Entering your 40s can come with plenty of financial responsibilities. For many, your 40s is when your careers peak and you will be in your peak earning years. What this also means is that how you choose to spend, save and invest your money in your 40s will be critical for your future financial well-being.
In this article, we will look at four important financial decisions that you need to make in your 40s. Of course, this isn't to say that you shouldn't start planning for them even in your 20s or 30s. However, once you reach your 40s, these decisions become more critical.
# 1 Review your insurance protection needs
At this age, you should already have bought various health and life insurance plans to cover for yourself and your family. These should include hospitalisation plans, term or whole life insurance policies as well as critical illness policies and investment-linked plans (ILPs).
It's never a bad idea to arrange for a sit-down with your financial adviser to periodically review your financial needs. This helps you quickly identify any insurance coverage gaps you may have, and the right insurance policies that you can get in order to close the insurance gap.
Your 40s is an important age to review your insurance protection needs for various reasons. Firstly, while being at the peak of your career is great, it also means that your family, including your kids and elderly parents, are highly dependent on the income that you bring in. You may also have made investments in areas such as real estate, which may carry heavy debt, which means you need to make plans for how these investments would continue to be funded if you are no longer around.
At the same time, medical protection becomes even more crucial for you. Like it or not, your health is likely to decline as you age. Ensuring you have the right hospitalisation plan, personal accident plan and critical illness plan will help limit your, and your family's, financial downside in the event of any unexpected illnesses or accidents.
# 2 Start saving for your retirement
While you may procrastinate on retirement planning when you are in your 20s and 30s, you cannot afford to do so in your 40s.
With the official retirement age currently at 62 in Singapore, and the re-employment age up till 67, you only have about two decades left to work and grow your retirement savings.
A good way to get started is to calculate how much you foresee yourself spending each month during your retirement. This can be based on your current lifestyle, accounting for inflation, but subtracting any debt you are currently servicing or support for your children as these cash outflows may not be relevant for you once you retire.
As Singapore's default life annuity scheme, CPF LIFE will provide Singaporeans and Permanent Residents with a monthly payout for as long as you live. Your monthly payout can commence from age 65, though there is an option for CPF members to defer the payout till age 70 to increase your payouts each month.
To help you determine if your retirement goals can be achieved, you can use the CPF Retirement Estimator which calculates for you the savings you need for your retirement.

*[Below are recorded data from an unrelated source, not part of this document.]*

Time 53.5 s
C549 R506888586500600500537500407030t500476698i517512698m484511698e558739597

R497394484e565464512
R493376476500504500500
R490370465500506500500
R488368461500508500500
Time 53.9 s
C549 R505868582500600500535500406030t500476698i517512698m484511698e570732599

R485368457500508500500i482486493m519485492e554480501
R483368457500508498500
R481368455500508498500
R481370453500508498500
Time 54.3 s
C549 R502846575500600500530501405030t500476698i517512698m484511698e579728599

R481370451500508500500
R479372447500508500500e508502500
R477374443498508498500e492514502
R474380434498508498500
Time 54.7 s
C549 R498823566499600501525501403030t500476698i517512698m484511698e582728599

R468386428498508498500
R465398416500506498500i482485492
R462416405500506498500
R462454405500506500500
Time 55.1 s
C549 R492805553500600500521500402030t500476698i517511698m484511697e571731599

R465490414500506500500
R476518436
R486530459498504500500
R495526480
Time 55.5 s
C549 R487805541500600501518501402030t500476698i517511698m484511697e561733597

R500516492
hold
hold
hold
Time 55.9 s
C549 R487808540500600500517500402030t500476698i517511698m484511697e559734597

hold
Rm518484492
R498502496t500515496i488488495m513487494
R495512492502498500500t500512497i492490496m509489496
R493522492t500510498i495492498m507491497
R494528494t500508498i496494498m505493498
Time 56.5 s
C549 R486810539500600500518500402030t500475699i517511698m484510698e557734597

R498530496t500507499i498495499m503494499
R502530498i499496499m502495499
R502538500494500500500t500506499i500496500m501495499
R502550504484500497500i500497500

# 3 Start clearing your loans
Your late 20s and 30s are likely to be an age where you take on multiple loans. In your 40s, loan repayments should be on your priority list. You do not want to be approaching retirement while still having to worry about heavy loans you owe.

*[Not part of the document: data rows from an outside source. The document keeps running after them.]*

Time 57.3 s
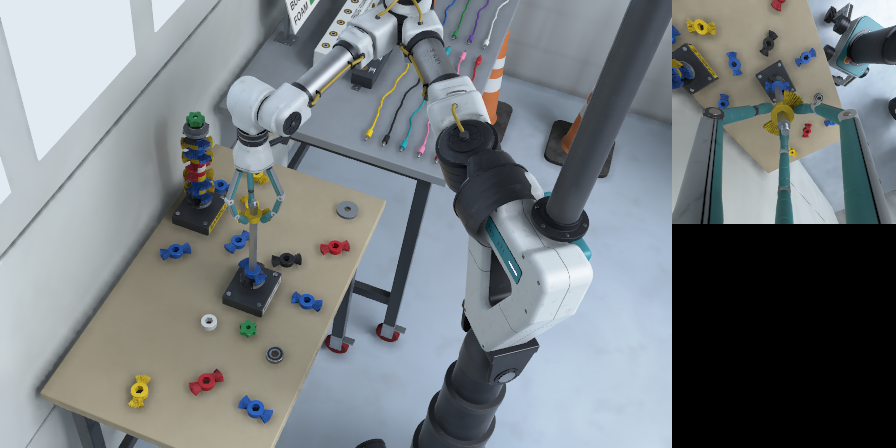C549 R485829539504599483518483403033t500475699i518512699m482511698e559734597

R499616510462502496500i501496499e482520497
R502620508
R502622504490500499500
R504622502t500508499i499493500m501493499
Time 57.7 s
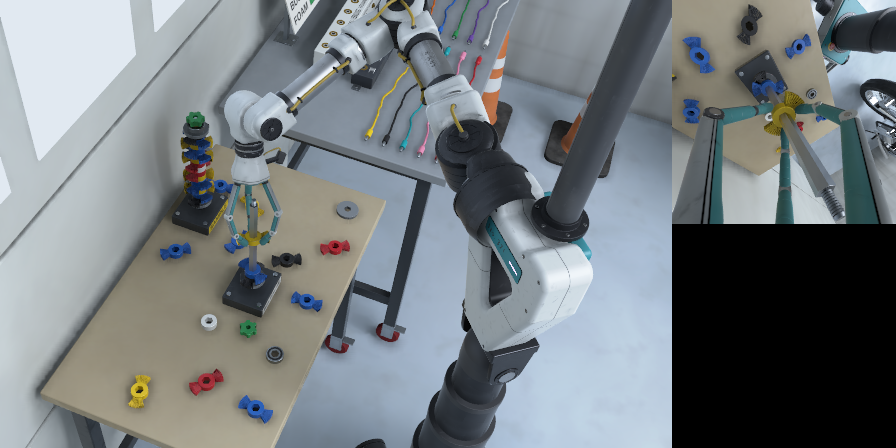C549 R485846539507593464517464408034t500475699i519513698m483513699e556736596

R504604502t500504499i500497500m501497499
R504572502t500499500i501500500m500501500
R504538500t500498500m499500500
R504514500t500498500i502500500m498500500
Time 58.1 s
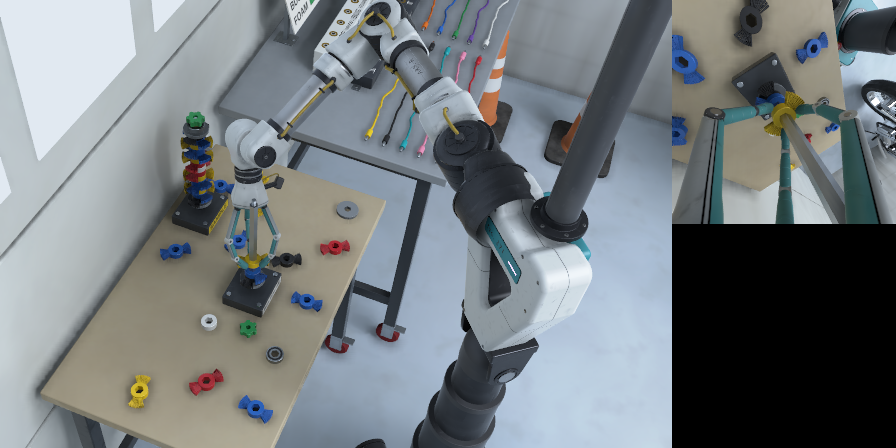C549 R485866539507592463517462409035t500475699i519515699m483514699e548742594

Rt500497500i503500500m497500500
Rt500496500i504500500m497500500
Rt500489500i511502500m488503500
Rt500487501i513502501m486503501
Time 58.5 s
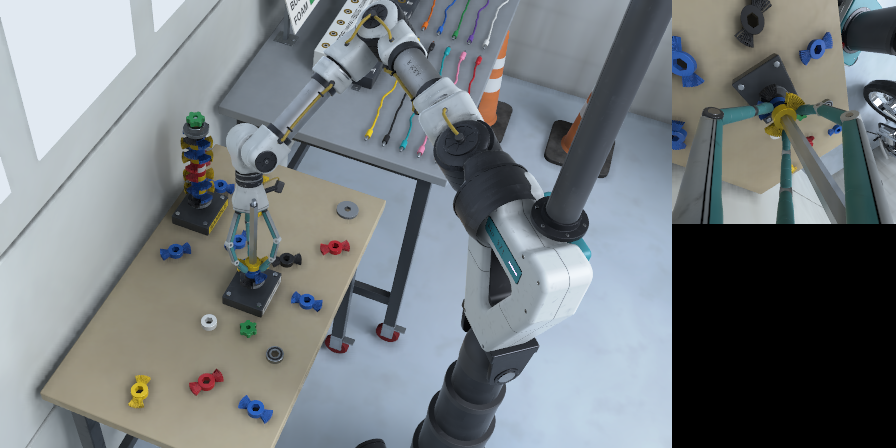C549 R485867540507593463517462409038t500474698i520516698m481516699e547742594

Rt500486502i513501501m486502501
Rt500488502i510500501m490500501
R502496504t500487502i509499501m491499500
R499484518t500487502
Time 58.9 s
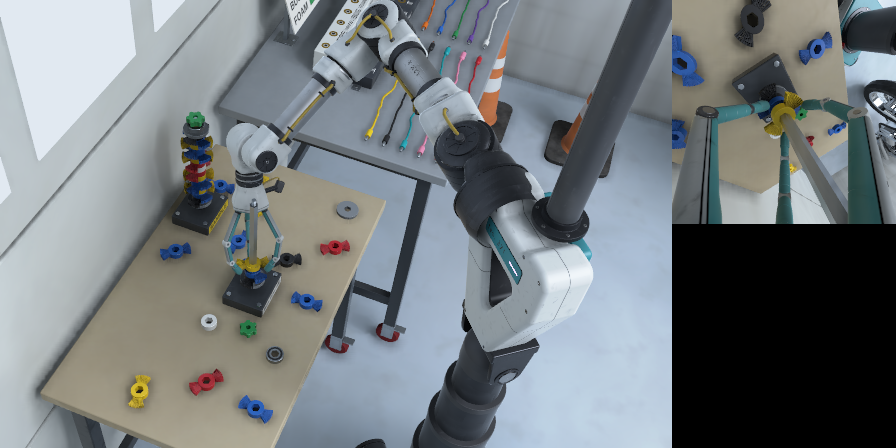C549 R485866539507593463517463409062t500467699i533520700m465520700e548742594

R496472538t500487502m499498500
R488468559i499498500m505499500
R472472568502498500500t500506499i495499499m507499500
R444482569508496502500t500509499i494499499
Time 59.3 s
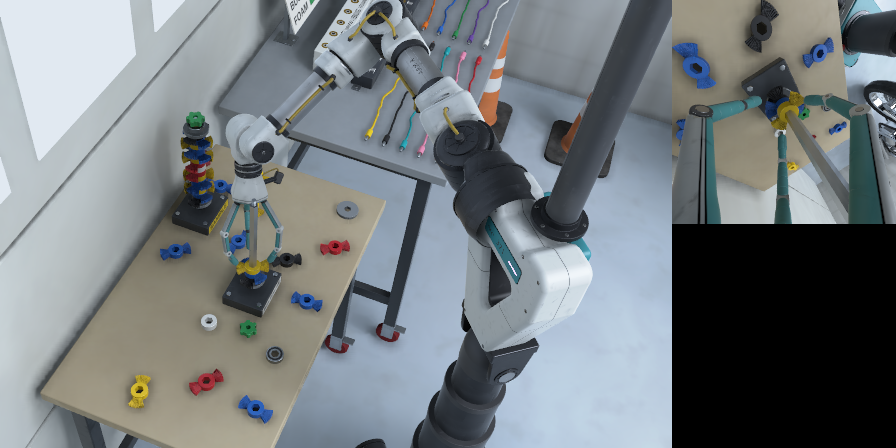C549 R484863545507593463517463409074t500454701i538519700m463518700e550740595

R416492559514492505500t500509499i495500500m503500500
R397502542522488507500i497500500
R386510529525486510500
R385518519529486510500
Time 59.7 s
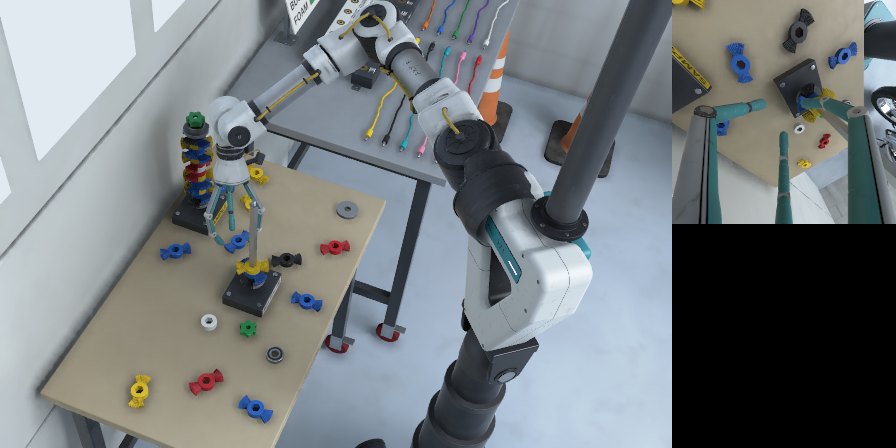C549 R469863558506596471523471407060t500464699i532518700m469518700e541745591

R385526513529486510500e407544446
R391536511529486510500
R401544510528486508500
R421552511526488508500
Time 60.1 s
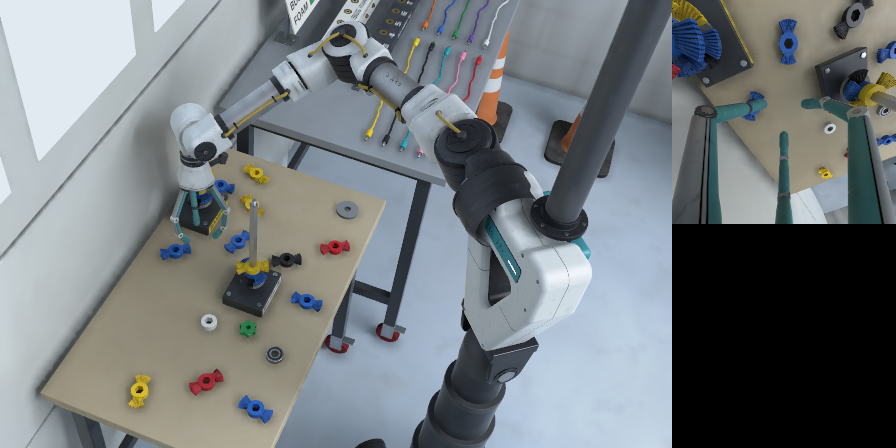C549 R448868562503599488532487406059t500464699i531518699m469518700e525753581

This could include your HDB housing loan mortgage, your car loan and even other types of loans such as business or personal loans. Start by clearing your high-interest loans first as they would cost you the most if left unpaid.
# 4 Consider buying a retirement plan
With retirement about 20 years away, your 40s is an age where you should consider buying a retirement plan for yourself. These retirement savings plans provide you with an additional layer of retirement income, on top of what you can expect to receive from CPF LIFE. Most of these plans are also more flexible compared to CPF LIFE, and can be tailored according to your individual retirement needs.
For example, the AIA Retirement Saver (IV) is one such retirement plan that you can consider buying. Aside from providing a guaranteed monthly income for 15 years, policyholders can also choose other ages (55, 60, 65, 70) when they wish to start receiving their payout. This also allows you to consider early retirement, from 55, if you wish to opt for it.
The best part about retirement savings plans such as the AIA Retirement Saver (III) is that it pays to buy these plans early. This is because the earlier you buy and start contributing to your retirement plan, the longer your contributed funds have to compound its investment returns, translating into a higher payout once you start your withdrawals.
Start planning for your future today
Being in your 40s means being financially responsible for both yourself and your family. You can do so today by considering the four important decisions highlighted above. By making the right financial decisions early, you would give your future-self the greatest chance of being able to enjoy a comfortable retirement.